SQL sum over partition for preceding period

I have the following table, which represent Customers for each day:
+----------+-----------+
| Date | Customers |
+----------+-----------+
| 1/1/2014 | 4 |
| 1/2/2014 | 7 |
| 1/3/2014 | 5 |
| 1/4/2014 | 5 |
| 1/5/2014 | 10 |
| 2/1/2014 | 7 |
| 2/2/2014 | 4 |
| 2/3/2014 | 1 |
| 2/4/2014 | 5 |
+----------+-----------+
I would like to add 2 additional columns:
Summary of the customers for the current month
Summary of the customers for the preceding month
here's the desired outcome:
+----------+-----------+----------------------+------------------------+
| Date | Customers | Sum_of_Current_month | Sum_of_Preceding_month |
+----------+-----------+----------------------+------------------------+
| 1/1/2014 | 4 | 31 | 0 |
| 1/2/2014 | 7 | 31 | 0 |
| 1/3/2014 | 5 | 31 | 0 |
| 1/4/2014 | 5 | 31 | 0 |
| 1/5/2014 | 10 | 31 | 0 |
| 2/1/2014 | 7 | 17 | 31 |
| 2/2/2014 | 4 | 17 | 31 |
| 2/3/2014 | 1 | 17 | 31 |
| 2/4/2014 | 5 | 17 | 31 |
+----------+-----------+----------------------+------------------------+
I have managed to calculate the 3rd column by a simple sum over partition function:
Select
Date,
Customers,
Sum(Customers) over (Partition by (Month(Date)||year(Date) Order by 1) as Sum_of_Current_month
From table
However, I can't find a way to calculate the Sum_of_preceding_month column.
Appreciate your support.
Asaf
The previous month is a bit tricky. What's your Teradata release, TD14.10 supports LAST_VALUE:
SELECT
dt,
customers,
Sum_of_Current_month,
-- return the previous sum
COALESCE(LAST_VALUE(x ignore NULLS)
OVER (ORDER BY dt
ROWS BETWEEN UNBOUNDED PRECEDING AND 1 PRECEDING)
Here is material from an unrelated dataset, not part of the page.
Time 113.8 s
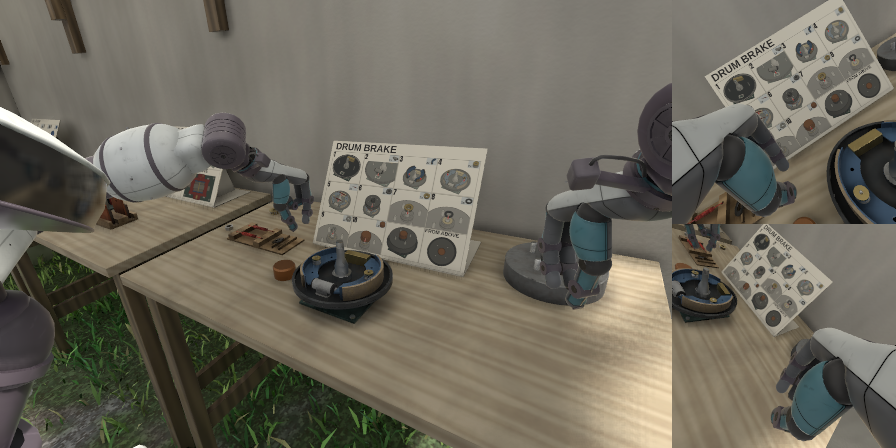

,0) AS Sum_of_Preceding_month
FROM
(
SELECT
dt,
Customers,
SUM(Customers) OVER (PARTITION BY TRUNC(dt,'mon')) AS Sum_of_Current_month,
CASE -- keep the number only for the last day in month
WHEN ROW_NUMBER()
OVER (PARTITION BY TRUNC(dt,'mon')
ORDER BY dt)
= COUNT(*)
OVER (PARTITION BY TRUNC(dt,'mon'))
THEN Sum_of_Current_month
END AS x
FROM tab
) AS dt
I think this might be easier by using lag() and an aggregation sub-query. The ANSI Standard syntax is:
Select t.*, tt.sumCustomers, tt.prev_sumCustomers
From table t join
(select extract(year from date) as yyyy, extract(month from date) as mm,
sum(Customers) as sumCustomers,
lag(sum(Customers)) over (order by extract(year from date), extract(month from date)
) as prev_sumCustomers
from table t
group by extract(year from date), extract(month from date)
) tt
on extract(year from date) = tt.yyyy and extract(month from date) = t.mm;
In Teradata, this would be written as:
Select t.*, tt.sumCustomers, tt.prev_sumCustomers
From table t join
(select extract(year from date) as yyyy, extract(month from date) as mm,
sum(Customers) as sumCustomers,
min(sum(Customers)) over (order by extract(year from date), extract(month from date)
rows between 1 preceding and 1 preceding
) as prev_sumCustomers
from table t
group by extract(year from date), extract(month from date)
) tt
on extract(year from date) = tt.yyyy and extract(month from date) = t.mm;
Try this:
SELECT
[Date],
[Customers],
(SELECT SUM(customers) FROM table WHERE MONTH(dte) = MONTH(tbl.dte)),
ISNULL((SELECT SUM(customers) FROM table WHERE MONTH(dte) = MONTH(DATEADD(MONTH, -1, tbl.dte))), 0)
FROM table tbl